Weitere Änderungen im Überblick

  • Homeoffice-Pauschale: Bleibt bei 6 Euro pro Tag, maximal 1.260 Euro jährlich
  • Minijob-Grenze: Angehoben auf 603 Euro monatlich
  • Werbungskostenpauschale: 1.230 Euro – wer mehr ausgibt, sollte Einzelnachweise sammeln

Ausblick: Digitale Steuerverwaltung bis 2030

Die EU plant, bis Juli 2030 die elektronische Rechnung für alle innergemeinschaftlichen B2B-Transaktionen verpflichtend zu machen. Das betrifft auch grenzüberschreitende Geschäftsreisen und Logistikkosten. In Berlin wird zudem über eine bundesweite Pflicht zu digitalen Zahlungen diskutiert – als Mittel gegen Steuerhinterziehung und Schwarzarbeit.

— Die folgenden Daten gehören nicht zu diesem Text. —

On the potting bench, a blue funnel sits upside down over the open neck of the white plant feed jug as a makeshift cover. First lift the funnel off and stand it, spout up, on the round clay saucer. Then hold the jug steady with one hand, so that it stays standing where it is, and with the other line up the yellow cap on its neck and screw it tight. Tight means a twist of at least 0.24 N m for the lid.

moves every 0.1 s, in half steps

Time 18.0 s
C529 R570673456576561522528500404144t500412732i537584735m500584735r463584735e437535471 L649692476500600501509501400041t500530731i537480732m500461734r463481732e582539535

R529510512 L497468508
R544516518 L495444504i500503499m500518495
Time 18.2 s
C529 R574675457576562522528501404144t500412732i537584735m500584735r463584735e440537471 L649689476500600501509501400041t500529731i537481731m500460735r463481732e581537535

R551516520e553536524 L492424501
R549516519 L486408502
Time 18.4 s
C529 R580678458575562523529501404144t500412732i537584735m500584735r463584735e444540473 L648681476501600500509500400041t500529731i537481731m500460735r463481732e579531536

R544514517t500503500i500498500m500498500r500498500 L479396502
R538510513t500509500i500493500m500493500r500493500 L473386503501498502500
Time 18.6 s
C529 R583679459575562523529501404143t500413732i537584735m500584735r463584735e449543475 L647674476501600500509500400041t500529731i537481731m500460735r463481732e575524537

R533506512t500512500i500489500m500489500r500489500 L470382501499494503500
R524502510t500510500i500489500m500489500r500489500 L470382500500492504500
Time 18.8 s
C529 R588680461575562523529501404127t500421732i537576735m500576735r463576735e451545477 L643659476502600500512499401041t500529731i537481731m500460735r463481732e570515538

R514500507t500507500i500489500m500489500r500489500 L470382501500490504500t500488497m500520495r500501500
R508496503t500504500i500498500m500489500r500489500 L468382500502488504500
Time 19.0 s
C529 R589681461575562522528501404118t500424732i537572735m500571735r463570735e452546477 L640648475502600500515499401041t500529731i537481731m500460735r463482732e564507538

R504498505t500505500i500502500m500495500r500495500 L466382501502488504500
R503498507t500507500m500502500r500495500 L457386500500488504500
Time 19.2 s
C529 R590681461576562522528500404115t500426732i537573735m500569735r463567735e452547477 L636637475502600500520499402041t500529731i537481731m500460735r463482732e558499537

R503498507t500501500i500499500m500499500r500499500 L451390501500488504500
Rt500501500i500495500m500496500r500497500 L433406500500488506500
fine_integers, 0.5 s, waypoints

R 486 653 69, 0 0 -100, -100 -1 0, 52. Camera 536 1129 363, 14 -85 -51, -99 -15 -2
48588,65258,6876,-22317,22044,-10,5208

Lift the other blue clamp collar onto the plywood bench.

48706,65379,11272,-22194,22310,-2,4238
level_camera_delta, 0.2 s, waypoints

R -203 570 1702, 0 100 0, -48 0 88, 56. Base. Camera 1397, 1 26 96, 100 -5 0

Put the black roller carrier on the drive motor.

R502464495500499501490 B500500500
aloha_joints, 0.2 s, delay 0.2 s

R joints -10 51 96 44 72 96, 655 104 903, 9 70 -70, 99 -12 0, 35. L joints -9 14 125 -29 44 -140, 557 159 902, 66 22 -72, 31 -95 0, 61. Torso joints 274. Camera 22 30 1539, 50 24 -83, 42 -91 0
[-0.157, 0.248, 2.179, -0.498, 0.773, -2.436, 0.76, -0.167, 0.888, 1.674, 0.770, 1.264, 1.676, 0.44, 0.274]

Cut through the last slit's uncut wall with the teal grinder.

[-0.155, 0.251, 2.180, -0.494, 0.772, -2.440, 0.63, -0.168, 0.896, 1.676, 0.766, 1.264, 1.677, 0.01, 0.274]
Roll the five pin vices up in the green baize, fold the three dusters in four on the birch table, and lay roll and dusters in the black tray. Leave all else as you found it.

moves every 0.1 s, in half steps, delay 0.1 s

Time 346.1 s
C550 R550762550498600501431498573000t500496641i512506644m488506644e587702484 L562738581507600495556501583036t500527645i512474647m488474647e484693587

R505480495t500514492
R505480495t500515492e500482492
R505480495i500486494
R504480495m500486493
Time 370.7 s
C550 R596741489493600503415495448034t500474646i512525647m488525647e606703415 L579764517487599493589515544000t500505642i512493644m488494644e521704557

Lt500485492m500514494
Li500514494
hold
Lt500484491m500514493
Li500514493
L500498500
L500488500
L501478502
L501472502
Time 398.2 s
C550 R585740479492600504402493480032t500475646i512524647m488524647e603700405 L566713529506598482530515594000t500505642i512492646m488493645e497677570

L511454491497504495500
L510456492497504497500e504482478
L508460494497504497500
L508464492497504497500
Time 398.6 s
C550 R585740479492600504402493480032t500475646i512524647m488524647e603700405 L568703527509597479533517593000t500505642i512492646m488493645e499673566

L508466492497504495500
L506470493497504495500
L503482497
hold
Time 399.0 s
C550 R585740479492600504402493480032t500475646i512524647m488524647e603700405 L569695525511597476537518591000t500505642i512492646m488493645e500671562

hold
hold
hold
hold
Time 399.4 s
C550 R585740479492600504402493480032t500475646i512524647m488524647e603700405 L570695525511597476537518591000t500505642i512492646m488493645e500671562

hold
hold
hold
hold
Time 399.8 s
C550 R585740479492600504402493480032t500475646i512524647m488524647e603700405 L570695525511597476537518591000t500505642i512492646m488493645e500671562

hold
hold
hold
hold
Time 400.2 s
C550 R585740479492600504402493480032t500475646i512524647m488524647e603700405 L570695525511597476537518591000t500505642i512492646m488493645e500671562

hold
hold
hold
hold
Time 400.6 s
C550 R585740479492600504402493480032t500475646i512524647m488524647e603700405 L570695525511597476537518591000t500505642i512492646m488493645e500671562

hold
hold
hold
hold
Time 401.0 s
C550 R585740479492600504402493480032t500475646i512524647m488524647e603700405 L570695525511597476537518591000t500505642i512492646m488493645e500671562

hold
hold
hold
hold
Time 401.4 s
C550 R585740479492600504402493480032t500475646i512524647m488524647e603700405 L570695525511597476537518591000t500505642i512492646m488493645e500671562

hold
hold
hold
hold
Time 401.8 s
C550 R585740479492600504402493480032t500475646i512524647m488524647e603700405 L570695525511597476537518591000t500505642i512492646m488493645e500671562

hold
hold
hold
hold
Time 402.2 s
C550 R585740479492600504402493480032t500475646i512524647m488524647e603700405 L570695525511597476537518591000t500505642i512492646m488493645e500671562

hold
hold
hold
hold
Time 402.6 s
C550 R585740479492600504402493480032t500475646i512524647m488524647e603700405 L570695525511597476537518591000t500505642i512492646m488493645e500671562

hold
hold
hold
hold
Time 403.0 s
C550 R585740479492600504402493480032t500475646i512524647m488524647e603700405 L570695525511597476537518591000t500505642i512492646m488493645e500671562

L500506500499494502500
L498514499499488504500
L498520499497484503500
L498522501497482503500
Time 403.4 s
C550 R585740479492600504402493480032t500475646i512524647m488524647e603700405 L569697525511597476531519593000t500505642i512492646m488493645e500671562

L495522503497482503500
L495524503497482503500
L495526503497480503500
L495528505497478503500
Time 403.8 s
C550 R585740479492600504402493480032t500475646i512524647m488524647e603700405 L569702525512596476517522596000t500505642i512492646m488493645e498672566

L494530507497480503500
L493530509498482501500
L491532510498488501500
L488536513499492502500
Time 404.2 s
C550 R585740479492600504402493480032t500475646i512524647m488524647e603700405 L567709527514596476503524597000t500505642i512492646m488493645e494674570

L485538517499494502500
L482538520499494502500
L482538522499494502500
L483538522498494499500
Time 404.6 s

Für Steuerzahler und Fuhrparkmanager heißt es: Die traditionellen Papierfahrtenbücher und Belegsammlungen haben ausgedient. Digitale Lösungen nach dem EN-16931-Standard werden zum neuen Normal. Die Plattform OZG-RE für behördliche Rechnungen zeigt, wohin die Reise geht.